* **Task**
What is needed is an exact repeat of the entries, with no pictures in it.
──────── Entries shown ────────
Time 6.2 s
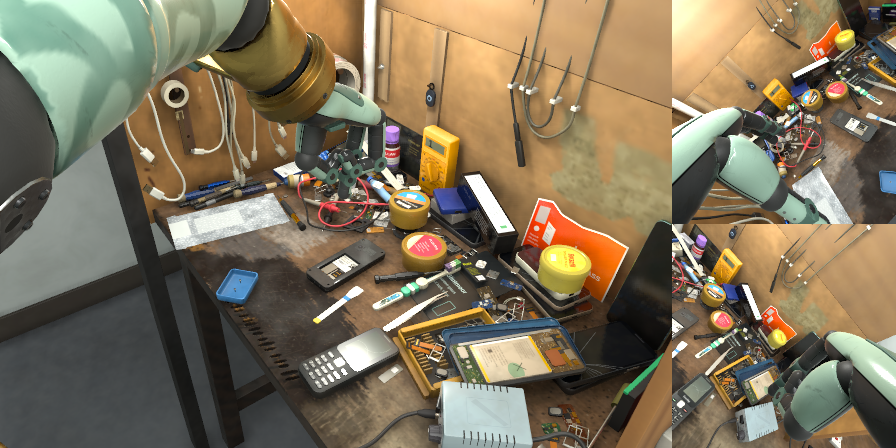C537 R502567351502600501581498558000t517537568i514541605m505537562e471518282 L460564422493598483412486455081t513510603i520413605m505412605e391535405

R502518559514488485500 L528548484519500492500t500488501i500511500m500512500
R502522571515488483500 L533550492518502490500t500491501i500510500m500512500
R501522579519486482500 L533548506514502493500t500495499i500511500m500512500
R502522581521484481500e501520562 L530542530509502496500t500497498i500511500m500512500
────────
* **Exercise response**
Time 6.2 s
C537 R502567351502600501581498558000t517537568i514541605m505537562e471518282 L460564422493598483412486455081t513510603i520413605m505412605e391535405

R502518559514488485500 L528548484519500492500t500488501i500511500m500512500
R502522571515488483500 L533550492518502490500t500491501i500510500m500512500
R501522579519486482500 L533548506514502493500t500495499i500511500m500512500
R502522581521484481500e501520562 L530542530509502496500t500497498i500511500m500512500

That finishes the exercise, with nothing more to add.